Absorption, Distribution and Excretion
There were species differences in excretion of an ip dose of (14)C fluorene. Guinea pigs eliminated (14)C more rapidly than rats or rabbits and after 12 hr, had excreted 53% in urine whereas other species had excreted 12% & 20% respectively. In 48 hr, in urine and feces respectively, guinea pigs excreted 82% and 6%, rats excreted 57% and 16% and rabbits excreted 39% and 1%. 24 hr after dose to rats, intestinal tract contained 14% of the (14)C and since this had not altered 24 hr later, entero-hepatic circulation of fluorene and/or its metabolites may have occurred to maintain those levels. However, slow release of (14)C from injection site provides an alternative explanation.
The toxicokinetics and bioavailabilities of 2-methylnaphthalene (2-MN), fluorene and pyrene were studied in rainbow trout (/Oncorhynchus mykiss/) implanted with an indwelling cannula in the dorsal aorta. After intraarterial injection of one of the polycyclic aromatic hydrocarbons (PAHs) (10 mg/kg) to trout, chemical concentration in the blood was found to decline triphasically with time. The terminal half-lives of elimination from the blood for 2-MN, fluorene and pyrene were 9.6, 10.5 and 12.8 hr, respectively. The toxicokinetics of the PAHs in trout were best described by a three-compartment open model with the central compartment and the deep peripheral compartment representing the blood and fatty tissues of trout, respectively. The PAHs were metabolized by trout mainly to water-soluble metabolites which were excreted into the urine and bile.
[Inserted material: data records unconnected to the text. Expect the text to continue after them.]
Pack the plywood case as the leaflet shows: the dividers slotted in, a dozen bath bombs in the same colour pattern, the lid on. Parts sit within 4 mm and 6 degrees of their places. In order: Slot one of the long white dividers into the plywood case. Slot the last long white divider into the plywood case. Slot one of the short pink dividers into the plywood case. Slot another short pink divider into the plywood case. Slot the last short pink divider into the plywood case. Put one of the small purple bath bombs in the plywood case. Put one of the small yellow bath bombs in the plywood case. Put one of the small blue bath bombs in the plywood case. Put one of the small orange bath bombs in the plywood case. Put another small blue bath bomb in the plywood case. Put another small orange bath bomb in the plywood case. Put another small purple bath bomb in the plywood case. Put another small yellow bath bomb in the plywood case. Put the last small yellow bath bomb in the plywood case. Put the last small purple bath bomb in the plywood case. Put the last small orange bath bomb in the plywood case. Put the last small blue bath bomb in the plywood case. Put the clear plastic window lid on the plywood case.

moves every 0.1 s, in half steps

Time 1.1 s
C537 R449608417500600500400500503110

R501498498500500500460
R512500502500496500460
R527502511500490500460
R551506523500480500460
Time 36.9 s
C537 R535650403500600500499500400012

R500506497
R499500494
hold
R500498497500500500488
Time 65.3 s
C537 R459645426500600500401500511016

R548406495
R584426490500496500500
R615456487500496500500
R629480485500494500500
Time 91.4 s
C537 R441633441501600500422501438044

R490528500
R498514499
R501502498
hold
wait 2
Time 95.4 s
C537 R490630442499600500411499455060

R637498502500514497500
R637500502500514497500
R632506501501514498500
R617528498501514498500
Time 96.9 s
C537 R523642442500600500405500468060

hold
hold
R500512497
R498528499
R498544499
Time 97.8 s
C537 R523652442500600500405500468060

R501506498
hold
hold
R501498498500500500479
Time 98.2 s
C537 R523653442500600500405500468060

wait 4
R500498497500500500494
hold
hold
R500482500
When trout were exposed to water containing 2-MN, fluorene or pyrene (0.5 mg/L), the chemical was detected almost immediately in the blood. The apparent bioavailabilities of 2-MN, fluorene and pyrene in trout were 20, 36 and 35%, respectively. In contrast, little or no unchanged chemical was detected in the blood of trout following intragastric administration of 2-MN, fluorene or pyrene (50 mg/kg). These results indicate that the PAHs are absorbed systemically by trout via the branchial route at rates much faster than that of the oral route.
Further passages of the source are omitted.